Острая характерность, граничащая с наивным и дерзким гротеском, привлекала ко мне внимание, но не всегда симпатии. В. В. Лужский считал, что меня надо образумить, охладить: и вот — злосчастная Орлеанская дева для выпускного экзамена.
Ничего не вышло.
Учение в школе подошло к концу. Но никто не приглашал. Мое счастье, что меня не пригласили в провинцию. Там бы я была не нужна.
Конечно, я любила МХТ. Все учителя были оттуда — мы переживали вместе с ними их постановки.
Но как попасть туда?
Кому протяну руку за помощью?
В 1911 году я окончила драматическую школу. Наперекор всем предчувствиям, предсказаниям, предзнаменованиям я поступила в Московский Художественный театр. Да. Я стала сотрудницей Московского Художественного театра.
«Московский Художественный театр не нанимает, а коллекционирует своих артистов».
К. С. Станиславский
Вот как это случилось. Выпускников московских драматических школ обычно приезжали смотреть провинциальные антрепренеры. Если кто из учеников школы им приходился по вкусу, принимали к себе в труппу.
На этот раз «смотрины» учеников школы Адашева были неудачны: ангажемент получила только Ольга Барановская, сестра известной артистки Художественного театра Веры Барановской. Остальные питомцы Адашева разбрелись по разным театрам Москвы. Вахтангова приняли в Художественный театр еще когда он был учеником третьего курса, Николая Петрова — тоже. Куда же было деться мне?
Александр Иванович Адашев посоветовал:
— После спектакля встань в подворотню Художественного театра, дождись актеров и попроси их похлопотать, чтобы приняли тебя сотрудницей. Ведь многие актеры Художественного театра — твои преподаватели.
— Нет! — ответила я. — В подворотню не пойду.
— Как знаешь.
Сама судьба улыбнулась мне улыбкою Василия Ивановича Качалова. Василий Иванович по собственной инициативе послал обо мне рекомендательное письмо В. И. Немировичу-Данченко. Он расписал меня с самой привлекательной стороны — он, такой щедрый к людям, такой неповторимо доброжелательный.
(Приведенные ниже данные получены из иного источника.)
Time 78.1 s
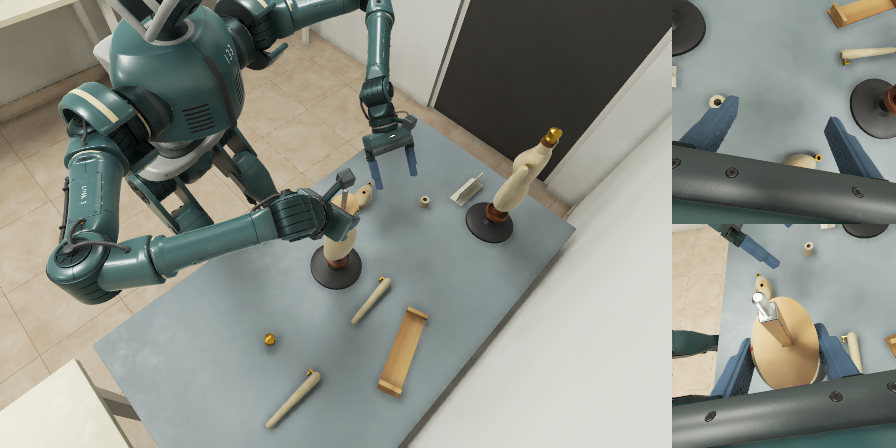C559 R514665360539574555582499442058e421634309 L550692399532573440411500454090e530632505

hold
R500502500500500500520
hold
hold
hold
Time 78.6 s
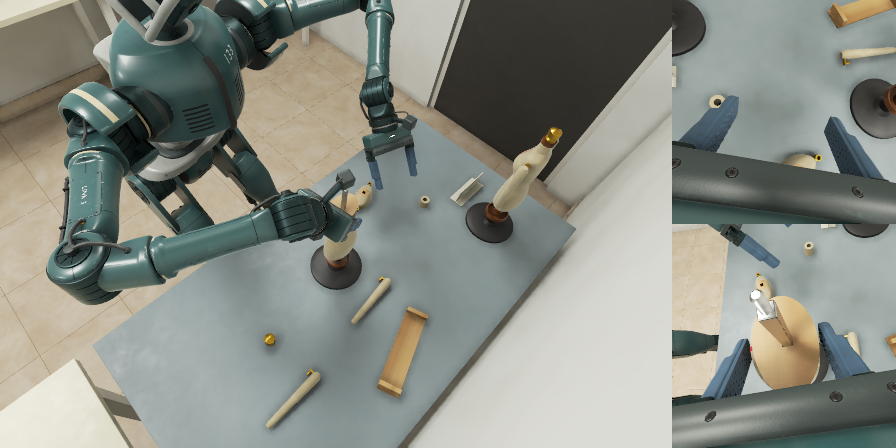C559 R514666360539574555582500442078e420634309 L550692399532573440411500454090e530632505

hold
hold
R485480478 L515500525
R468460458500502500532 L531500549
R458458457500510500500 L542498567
Для него, талантливого, знаменитого, красивого, не было людей «встречных-поперечных».
Особое, естественное и красивое, уважение к людям отличало Качалова от многих и многих.
Василий Иванович никогда не оскорбил самого себя лестью сильному, высокомерием никогда не пригнул к земле уже приниженного. Он как-то чудесно умел внести бодрость и веру в человеческое сердце, если оно почему-либо их теряло. Сочувствие Качалова не было милостыней, оно исходило от чуткой и живой души. В числе людей, обязанных Качалову, и я. Больше всего благодарна я Василию Ивановичу, что руки-то протягивать к нему мне не пришлось, — сам обо всем догадался, все понял. И вступился он за меня отнюдь не из жалости, а потому, что считал меня не лишней в искусстве театра.
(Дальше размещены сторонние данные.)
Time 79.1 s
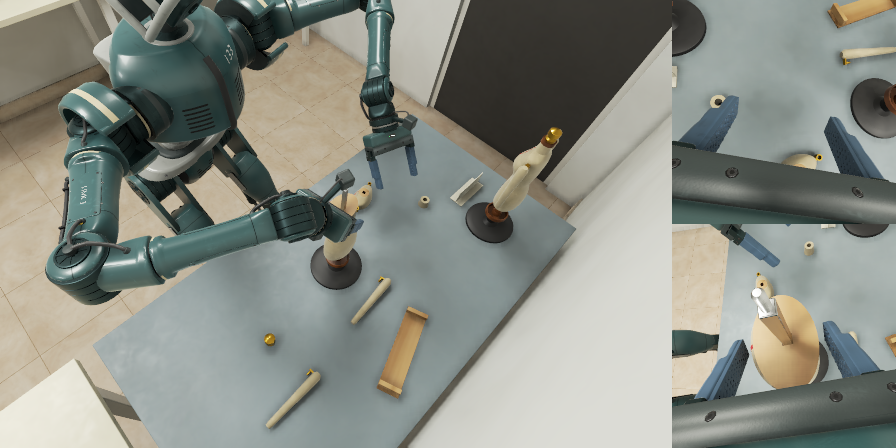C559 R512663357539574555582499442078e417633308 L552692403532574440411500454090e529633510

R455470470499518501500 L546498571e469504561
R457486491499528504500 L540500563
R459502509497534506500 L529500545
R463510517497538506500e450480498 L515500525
Потом, много лет спустя, не раз называл меня своим «созданием».
Так вот, 1 апреля 1911 года в черном шелковом платье (в нем я шла и по улице, так как весеннего пальто у меня не было, из верхней одежды имелась только шуба) я вошла в кабинет Владимира Ивановича. Он встретил меня приветливо, но я чувствовала: приветливость его только внешняя. Чувствовала это, хотя была в полусознательном состоянии. Короткий разговор… Владимир Иванович дал мне в руки записку: «С этой запиской приходите в театр осенью. Я датировал ее вторым апреля, чтоб не получилось… (он холодно улыбнулся) первоапрельской шутки. Всего хорошего!» Протянул руку. Я ушла.
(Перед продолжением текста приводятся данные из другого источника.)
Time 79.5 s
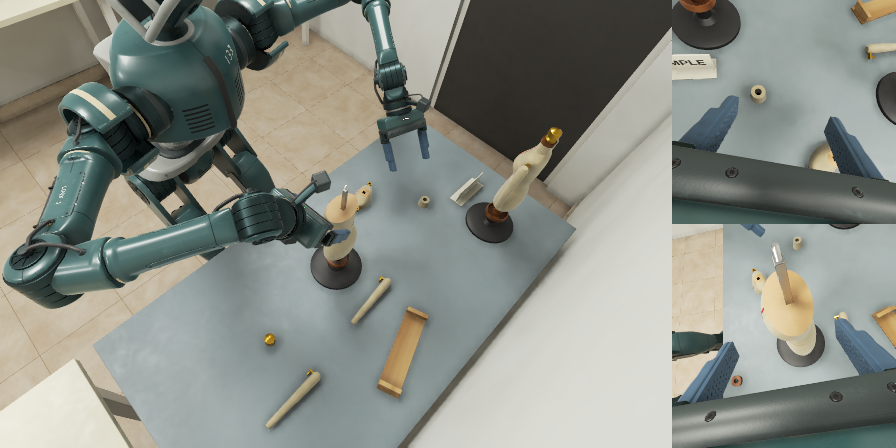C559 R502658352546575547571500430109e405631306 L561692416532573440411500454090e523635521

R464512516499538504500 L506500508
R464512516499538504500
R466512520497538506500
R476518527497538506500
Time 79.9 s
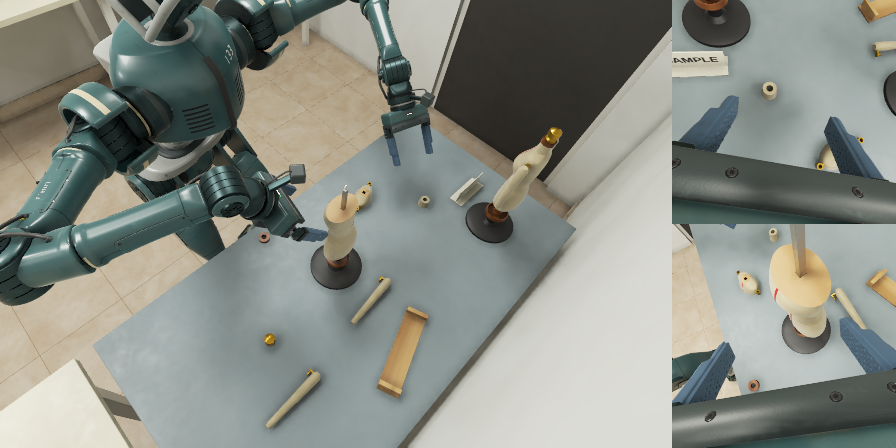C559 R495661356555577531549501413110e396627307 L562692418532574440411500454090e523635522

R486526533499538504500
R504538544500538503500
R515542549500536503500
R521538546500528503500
Записку Владимира Ивановича прочла на улице при свете фонаря, но, мне кажется, смогла бы прочесть ее и в полной темноте: для меня она означала путевку в жизнь, лицензию на счастье. Смысл ее был тот, что с осени зачисляют меня сотрудницей Московского Художественного театра.
Приемные испытания для поступления в театр все же мне полагались, и в августе я экзаменовалась. Читала плохо, но меня зачислили: препроводительная записка была ведь от самого Владимира Ивановича. Записка помогла мне и чрезвычайно повредила: человеку, принятому в театр «по протекции», справедливо не доверяют. От недоверия больно, но «не до жиру, быть бы живу».
Я попадаю в сотрудницы Художественного театра. Попадаю в театр, где зрители так взволнованно, так торжественно ждут спектакля.
Перед тем как раздвигался занавес с изображением чайки, постепенно меркли лампы в зале и в выносном софите. Раздвигался занавес, возникал мир спектакля, правда искусства.